Frequently asked questions

Can a single project have more than one BOM?

Yes. A project can hold as many BOMs as your product needs: a top-level assembly BOM plus any number of sub-BOMs for subassemblies, organized however makes sense for your product. Most electromechanical products end up with a top-level BOM plus dedicated sub-BOMs for things like the PCBA and the enclosure.

Does oroForge automatically create sub-BOMs for subassemblies?

Yes. When you import a BOM, an AI review step nests subassemblies into their own sub-BOMs instead of leaving everything as flat line items.
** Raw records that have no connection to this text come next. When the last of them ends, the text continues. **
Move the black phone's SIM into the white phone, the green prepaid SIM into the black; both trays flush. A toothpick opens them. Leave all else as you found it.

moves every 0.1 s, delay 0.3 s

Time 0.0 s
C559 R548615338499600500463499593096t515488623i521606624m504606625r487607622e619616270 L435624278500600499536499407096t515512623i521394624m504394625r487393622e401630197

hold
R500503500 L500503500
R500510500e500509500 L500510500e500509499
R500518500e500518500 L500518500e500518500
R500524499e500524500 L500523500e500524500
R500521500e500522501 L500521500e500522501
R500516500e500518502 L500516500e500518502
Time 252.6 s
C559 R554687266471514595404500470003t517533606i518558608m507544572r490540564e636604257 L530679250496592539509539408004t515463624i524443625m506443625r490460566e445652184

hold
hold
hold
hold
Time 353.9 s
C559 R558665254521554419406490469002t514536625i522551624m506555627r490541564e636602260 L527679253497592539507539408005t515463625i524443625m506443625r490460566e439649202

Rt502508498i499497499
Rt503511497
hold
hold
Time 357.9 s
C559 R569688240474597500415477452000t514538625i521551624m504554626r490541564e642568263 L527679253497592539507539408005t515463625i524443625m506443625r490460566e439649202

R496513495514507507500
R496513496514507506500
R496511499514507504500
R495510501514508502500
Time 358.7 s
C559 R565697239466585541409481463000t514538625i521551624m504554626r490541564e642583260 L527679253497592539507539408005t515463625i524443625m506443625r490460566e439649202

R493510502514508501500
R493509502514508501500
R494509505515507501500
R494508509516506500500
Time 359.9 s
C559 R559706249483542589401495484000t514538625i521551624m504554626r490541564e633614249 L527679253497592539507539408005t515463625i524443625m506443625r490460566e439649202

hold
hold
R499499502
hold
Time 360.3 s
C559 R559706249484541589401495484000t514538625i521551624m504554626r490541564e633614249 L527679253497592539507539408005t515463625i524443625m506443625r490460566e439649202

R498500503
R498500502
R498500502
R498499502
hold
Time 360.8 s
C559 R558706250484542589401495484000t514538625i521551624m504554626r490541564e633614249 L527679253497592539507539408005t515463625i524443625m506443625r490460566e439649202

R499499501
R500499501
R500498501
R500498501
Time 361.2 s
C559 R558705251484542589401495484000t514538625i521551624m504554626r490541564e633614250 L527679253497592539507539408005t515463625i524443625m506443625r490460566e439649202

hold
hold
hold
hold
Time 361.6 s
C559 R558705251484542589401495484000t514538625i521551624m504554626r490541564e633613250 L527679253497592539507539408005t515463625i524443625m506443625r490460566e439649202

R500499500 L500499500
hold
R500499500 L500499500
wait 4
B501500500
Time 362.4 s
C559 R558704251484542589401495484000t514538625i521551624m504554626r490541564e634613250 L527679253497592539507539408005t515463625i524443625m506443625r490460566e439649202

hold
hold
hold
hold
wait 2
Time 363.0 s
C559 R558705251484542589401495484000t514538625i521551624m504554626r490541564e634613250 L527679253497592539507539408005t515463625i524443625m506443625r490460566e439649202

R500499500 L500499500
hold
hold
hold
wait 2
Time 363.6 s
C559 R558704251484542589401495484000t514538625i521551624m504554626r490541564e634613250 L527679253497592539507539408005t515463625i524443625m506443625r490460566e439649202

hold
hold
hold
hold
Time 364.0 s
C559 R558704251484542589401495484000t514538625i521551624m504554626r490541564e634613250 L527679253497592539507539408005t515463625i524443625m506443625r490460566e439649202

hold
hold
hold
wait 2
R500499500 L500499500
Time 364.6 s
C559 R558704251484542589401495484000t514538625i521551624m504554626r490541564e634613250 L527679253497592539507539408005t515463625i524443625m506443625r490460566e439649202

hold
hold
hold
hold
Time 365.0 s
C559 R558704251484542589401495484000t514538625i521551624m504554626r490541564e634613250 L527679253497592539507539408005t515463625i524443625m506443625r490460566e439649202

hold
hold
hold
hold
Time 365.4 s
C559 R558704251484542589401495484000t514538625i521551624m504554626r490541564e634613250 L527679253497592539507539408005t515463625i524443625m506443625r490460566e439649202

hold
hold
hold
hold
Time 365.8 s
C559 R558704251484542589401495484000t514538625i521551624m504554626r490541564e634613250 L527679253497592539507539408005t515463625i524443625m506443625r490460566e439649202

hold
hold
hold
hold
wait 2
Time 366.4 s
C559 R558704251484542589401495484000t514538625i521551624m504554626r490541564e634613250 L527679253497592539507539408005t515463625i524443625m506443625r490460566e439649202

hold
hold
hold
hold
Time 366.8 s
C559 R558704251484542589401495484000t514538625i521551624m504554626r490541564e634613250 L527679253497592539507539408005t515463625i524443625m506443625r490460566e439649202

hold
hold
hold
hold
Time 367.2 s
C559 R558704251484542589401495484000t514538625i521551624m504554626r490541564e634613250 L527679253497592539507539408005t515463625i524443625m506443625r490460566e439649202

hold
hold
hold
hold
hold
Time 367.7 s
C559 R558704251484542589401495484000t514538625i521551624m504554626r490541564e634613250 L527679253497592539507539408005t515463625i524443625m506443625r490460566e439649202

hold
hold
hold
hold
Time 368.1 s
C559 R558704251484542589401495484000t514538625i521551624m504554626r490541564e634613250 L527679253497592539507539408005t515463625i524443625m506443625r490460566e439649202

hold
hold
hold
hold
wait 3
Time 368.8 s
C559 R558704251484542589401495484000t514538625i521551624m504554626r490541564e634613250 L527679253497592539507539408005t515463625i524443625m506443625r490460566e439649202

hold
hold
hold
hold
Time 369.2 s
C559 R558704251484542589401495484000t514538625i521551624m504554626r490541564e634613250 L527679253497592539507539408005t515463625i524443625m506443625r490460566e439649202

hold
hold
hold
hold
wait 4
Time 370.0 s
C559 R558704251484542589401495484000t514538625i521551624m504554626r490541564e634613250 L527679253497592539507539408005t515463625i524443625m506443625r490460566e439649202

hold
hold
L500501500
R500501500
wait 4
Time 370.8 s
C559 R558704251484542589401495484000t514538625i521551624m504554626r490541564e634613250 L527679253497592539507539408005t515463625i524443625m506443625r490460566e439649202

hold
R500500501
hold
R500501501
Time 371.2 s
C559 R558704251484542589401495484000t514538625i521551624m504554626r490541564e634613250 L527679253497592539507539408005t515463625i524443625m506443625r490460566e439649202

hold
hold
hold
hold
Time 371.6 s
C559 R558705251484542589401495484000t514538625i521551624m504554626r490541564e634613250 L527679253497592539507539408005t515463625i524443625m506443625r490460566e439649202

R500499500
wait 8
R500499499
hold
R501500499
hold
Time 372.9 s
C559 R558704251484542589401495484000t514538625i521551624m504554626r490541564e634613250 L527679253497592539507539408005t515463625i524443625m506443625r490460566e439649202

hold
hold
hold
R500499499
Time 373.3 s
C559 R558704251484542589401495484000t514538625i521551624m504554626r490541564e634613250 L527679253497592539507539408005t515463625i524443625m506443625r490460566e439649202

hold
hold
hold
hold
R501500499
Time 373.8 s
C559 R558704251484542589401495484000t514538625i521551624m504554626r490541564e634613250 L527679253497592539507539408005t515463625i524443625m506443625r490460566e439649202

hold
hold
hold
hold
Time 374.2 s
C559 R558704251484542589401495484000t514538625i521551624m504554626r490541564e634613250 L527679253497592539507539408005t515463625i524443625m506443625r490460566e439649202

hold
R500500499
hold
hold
STEP files often already carry sub-assembly structure from your CAD tool, and oroForge reads that structure directly rather than asking you to redefine it by hand.

What file types can I import into oroForge?

oroForge accepts spreadsheets in multiple formats, collections of component datasheets, and STEP files; bundle them together in a ZIP or upload them one at a time. You don't need to pre-clean everything into a single spreadsheet before importing.

Can I go back to a previous BOM revision?

Yes. Every time you save a revision, oroForge keeps a full, dated snapshot of that BOM, not just a change log. You can open any past revision and revert to it in one click.

What's the difference between locking a BOM and starting a formal ECO?

Locking a BOM prevents anyone from making changes to it: a lightweight way for an engineer or technical PM to freeze a BOM without going through formal engineering change order review. It's a deliberate step before ECO enforcement, not a replacement for it; locking or unlocking a BOM is itself recorded in the activity log.

Can I export a BOM to hand off to a contract manufacturer?

Yes. You can export a single BOM as a CSV or a ZIP, or export an entire project's BOMs at once as an XLSX file: choose either one combined sheet with a BOM Name column or one sheet per BOM, packaged into a ZIP.

How do I make sure my contract manufacturer has the right BOM?

Add your CM as a Viewer on the project so they can access the current BOM directly instead of waiting on an emailed file. Every download is logged with who pulled it and when, so you know exactly which version they have without digging through an email thread to confirm it.